おいしそ。二度目の出力でちゃんとしたものが出た。基になる素材がたくさんあるものは、きれいで正確に出るんだろうな。

 

 

 

▼音楽に引き寄せられて大通りにいくと祭りがやっていた。以前、髪を切ってもらったとき、床屋のマスターがいっていたがこの辺りでは神輿の担ぎ手がおらず、近隣の市から日当を払って来てもらうという。過疎化の波がこんなところまで。商店街の祭りを維持するのは本当に大変なのだな。

 

私も子供の頃、神輿を担いだことがある。生まれついてのお祭り男、笛の音が聴こえると浮き立つ気持ちを抑えられない、神輿を担がねば夏が来ない、という人間ではなく、ボーイスカウトの活動で強制的にかりだされた。ボーイスカウトのリーダーからすれば、こういう珍しい経験もさせておいてやろうという親心だったのかもしれない。

 

担ぎ手がいないのは昔も同じだったと思う。なぜか神輿は町の薄暗い電気屋に隠れるように保管されていた。正規品の神輿ではなく、闇の儀式に使われる闇神輿ではと疑ってしまう。
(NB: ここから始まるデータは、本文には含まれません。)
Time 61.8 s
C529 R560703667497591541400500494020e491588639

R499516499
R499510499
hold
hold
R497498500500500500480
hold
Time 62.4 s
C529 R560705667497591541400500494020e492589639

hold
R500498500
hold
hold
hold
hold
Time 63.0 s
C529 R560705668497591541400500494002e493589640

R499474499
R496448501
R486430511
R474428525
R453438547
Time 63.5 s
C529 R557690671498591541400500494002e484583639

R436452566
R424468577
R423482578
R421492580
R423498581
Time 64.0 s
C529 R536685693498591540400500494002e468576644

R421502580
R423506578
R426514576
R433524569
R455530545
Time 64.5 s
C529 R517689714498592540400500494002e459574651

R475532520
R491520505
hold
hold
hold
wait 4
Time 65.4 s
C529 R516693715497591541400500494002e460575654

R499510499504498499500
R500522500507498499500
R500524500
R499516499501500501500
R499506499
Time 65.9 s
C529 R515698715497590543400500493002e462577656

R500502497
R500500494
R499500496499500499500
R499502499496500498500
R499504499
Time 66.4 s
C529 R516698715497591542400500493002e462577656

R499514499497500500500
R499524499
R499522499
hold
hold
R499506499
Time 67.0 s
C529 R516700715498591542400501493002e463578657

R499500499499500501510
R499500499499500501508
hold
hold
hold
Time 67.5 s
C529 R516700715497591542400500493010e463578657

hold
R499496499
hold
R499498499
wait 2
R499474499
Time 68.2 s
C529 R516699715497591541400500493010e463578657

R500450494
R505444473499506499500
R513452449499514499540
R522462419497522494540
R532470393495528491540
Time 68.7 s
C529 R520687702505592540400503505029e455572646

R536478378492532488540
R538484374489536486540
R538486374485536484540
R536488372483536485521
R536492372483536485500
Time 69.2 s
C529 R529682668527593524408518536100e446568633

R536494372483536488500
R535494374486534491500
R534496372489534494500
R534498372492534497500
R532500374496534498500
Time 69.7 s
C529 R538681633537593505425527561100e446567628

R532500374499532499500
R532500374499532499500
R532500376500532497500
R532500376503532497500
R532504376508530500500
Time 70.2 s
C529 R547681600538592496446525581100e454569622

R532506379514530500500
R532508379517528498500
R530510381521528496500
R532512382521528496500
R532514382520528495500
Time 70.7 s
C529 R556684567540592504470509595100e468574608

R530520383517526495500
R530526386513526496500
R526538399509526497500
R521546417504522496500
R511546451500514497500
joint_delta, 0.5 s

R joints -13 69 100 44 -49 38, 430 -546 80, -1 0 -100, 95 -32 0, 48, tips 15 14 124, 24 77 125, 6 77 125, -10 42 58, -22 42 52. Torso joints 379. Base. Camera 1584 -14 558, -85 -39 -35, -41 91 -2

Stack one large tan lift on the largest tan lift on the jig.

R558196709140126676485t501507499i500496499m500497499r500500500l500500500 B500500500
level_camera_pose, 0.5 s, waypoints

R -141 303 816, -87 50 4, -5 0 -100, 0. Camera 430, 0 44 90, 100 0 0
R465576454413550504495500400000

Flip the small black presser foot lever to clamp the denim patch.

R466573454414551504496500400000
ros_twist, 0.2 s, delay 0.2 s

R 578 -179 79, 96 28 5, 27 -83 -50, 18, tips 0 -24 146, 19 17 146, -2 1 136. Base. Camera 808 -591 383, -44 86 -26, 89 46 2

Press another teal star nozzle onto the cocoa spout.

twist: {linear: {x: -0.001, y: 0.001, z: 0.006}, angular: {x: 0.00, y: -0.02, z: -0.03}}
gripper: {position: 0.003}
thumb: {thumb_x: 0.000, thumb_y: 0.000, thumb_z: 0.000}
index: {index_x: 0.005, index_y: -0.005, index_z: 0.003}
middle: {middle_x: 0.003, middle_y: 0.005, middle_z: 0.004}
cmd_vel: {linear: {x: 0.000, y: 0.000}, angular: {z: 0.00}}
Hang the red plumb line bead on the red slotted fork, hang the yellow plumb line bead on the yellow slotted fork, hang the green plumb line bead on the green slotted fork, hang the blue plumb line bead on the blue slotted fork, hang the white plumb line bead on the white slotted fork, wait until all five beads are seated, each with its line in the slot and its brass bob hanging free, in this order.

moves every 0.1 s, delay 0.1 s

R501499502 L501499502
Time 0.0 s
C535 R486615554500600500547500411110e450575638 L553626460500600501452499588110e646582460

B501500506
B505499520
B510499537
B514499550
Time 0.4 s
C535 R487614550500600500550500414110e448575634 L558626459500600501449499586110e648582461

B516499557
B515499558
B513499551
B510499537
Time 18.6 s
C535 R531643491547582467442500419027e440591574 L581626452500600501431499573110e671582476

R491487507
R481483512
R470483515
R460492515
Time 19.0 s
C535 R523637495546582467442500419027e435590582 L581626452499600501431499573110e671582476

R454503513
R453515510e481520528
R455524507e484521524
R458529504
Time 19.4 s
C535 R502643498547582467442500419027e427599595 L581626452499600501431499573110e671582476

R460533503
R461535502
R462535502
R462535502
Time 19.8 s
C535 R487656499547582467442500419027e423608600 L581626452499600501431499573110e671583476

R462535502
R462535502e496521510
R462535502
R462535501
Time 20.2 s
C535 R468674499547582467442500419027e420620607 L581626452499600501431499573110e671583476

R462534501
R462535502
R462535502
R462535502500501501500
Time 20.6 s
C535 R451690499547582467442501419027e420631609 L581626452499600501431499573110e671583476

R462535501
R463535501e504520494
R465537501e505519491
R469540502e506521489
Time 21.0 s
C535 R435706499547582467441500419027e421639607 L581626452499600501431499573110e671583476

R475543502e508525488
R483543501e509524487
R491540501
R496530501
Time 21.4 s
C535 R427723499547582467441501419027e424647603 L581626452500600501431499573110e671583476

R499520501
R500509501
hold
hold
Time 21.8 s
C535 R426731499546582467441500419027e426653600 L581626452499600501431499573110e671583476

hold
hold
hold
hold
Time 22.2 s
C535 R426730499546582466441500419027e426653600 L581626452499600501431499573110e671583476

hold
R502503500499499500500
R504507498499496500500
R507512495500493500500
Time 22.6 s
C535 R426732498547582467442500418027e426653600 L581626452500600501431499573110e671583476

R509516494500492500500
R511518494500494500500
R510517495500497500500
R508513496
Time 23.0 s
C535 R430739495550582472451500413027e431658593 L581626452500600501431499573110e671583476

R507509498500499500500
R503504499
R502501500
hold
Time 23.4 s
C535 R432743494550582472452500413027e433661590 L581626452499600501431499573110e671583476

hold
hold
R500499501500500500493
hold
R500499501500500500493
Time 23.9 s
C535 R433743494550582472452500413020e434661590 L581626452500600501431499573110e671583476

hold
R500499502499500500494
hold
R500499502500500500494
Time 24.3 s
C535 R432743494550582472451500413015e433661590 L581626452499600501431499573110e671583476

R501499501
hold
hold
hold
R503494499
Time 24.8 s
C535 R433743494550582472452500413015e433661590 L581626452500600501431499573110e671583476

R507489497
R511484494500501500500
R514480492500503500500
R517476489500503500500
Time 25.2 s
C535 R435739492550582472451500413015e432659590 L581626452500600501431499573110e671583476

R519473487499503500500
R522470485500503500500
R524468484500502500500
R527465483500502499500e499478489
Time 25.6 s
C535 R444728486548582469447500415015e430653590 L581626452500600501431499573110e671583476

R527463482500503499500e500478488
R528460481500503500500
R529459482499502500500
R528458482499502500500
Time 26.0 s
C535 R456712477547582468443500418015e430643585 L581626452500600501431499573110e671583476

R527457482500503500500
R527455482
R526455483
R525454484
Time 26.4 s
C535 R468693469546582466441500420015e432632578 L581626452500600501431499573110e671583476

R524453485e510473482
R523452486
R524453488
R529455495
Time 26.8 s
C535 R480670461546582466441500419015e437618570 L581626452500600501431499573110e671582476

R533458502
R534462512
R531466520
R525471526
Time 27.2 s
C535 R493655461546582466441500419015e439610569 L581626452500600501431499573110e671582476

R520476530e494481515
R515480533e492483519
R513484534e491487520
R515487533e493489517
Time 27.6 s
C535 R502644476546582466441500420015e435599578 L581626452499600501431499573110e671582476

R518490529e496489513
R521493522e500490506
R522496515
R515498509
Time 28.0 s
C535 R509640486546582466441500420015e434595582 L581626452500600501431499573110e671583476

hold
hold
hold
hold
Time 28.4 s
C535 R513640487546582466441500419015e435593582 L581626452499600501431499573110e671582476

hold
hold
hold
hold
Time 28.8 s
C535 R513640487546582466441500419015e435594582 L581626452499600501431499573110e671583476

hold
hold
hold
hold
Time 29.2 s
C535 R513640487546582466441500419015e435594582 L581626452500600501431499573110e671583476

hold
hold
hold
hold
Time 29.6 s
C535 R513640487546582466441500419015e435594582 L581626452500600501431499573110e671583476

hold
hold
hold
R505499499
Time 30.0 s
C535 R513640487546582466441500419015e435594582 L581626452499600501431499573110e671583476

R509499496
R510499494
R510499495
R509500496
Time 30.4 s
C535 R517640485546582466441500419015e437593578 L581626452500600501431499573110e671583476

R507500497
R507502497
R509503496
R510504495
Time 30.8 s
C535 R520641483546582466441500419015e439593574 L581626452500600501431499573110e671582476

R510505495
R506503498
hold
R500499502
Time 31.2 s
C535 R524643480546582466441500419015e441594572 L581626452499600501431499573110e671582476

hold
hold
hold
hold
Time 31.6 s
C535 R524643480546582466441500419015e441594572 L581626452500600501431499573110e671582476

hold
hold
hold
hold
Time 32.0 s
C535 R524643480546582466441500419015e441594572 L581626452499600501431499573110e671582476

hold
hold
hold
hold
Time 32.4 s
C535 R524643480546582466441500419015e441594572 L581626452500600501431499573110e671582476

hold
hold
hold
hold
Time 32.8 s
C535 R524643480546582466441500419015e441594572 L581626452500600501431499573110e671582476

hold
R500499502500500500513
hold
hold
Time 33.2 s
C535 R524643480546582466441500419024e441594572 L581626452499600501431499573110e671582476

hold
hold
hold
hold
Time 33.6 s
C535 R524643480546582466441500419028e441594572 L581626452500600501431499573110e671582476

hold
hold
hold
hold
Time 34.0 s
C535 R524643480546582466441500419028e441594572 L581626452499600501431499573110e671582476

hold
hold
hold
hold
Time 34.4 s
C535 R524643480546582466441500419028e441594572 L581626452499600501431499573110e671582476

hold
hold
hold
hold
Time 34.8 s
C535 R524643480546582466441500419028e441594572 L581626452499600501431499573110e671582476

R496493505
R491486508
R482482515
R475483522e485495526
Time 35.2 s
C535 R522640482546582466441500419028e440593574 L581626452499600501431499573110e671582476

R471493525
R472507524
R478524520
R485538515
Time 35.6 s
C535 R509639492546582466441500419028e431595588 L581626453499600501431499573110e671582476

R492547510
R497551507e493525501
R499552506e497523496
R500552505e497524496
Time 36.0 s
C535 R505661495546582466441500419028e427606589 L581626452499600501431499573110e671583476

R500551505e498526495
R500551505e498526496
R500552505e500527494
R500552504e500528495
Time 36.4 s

この電気屋は普段から開いているのか閉まっているのかわからず、カーテンが閉め切られて外からはまったく見えなかった。まさか神輿の基地だったとは。町の秘密を知ったようで興奮した。神輿はそんなに大きいものではない。六畳間に入るサイズだと思う。地面に角材が何本か置かれ、その上に神輿が置かれていた。

 

リーダーの命令のもと、神輿を担いでみたが、これが見た目に反して異常なまでに重たいのである。神輿には適正人数があるのだろうが、その人数も明らかに不足していた。ボーイスカウトは7,8人だったと思う。だがやはり大人と違って力がない。神輿のあまりの重さに肩に激痛が走った。リーダーは担ぎ手には入らず「ワッショイ、ワッショイ、声出せ~」などと気楽にいっているが、声を出すどころではない。潰されてしまうと思った。神輿の担ぎ手は同じ身長のもので編成されるのが普通だが、そんなことは当然考慮されてないから神輿は傾いてしまう。ボーイスカウトは小学六年から中学二年までのメンバーで構成される。その頃の子供の体格差はかなり大きい。私は一年目で背も小さくヒョロヒョロしていたため、重みが一気に私のところに来て神輿が傾いてしまった。命の危機を感じるほどだった。

 

それでもどうにかこうにか通りへ出て、肩に食い込む神輿の痛みに堪えながら、汗だくで必死に神輿を担いでいた。これが町内の祭りならまだいいのだが、なんの祭りでもないため通りには誰もいない。真夏の暑い中、学校までの道を苦悶の表情を浮かべた子供たちが神輿を担ぎ、よろよろと運んでいく。完全に罰である。リーダーは「おまえたち~、声出せ~」などといっているが、もはや殺意しかわかない。これは奴隷労働ではないか。古代ローマを描いた図鑑でこういうの見たことある、と思いました。

 

 

心境としてはこういう感じ。ゆでたまご先生は本当にこのゴロゴロマシ―ン大好きだな。折り返し地点の学校をぐるりと周り、出発地点の電気屋に戻っていく。通りですれ違う人が物珍しそうに見ていくが、この神輿には楽しそうで活気ある雰囲気はない。みな鬼の形相である。ボーイスカウトは上の命令が絶対で人権はない。どんなにつらくても、上から与えられた命令をこなすのみ。私達の雰囲気に気圧されたのか、声をかけてきたり、ましてや一緒に担ごうという者も現れなかった。罰なので。前世、村の守り神を焼いたりした罰なので。だからこんな苦行を強いられるのでしょう。そういう思い出が神輿にはあります。翌年からはボーイスカウトで神輿を担ぐということは一切なかった。奴隷労働とまちがえて通報した人がいたのかもしれない。

 

 

 

▼映画の感想に『カルテット』を書きました。ちょっと前に流行ったドラマらしいですが知りませんでした。とても面白かったです。クラシック奏者四人の共同生活。コメディ、ミステリー、恋愛がバランスよく混ざった珍しい作品です。理屈っぽい人が好きそう。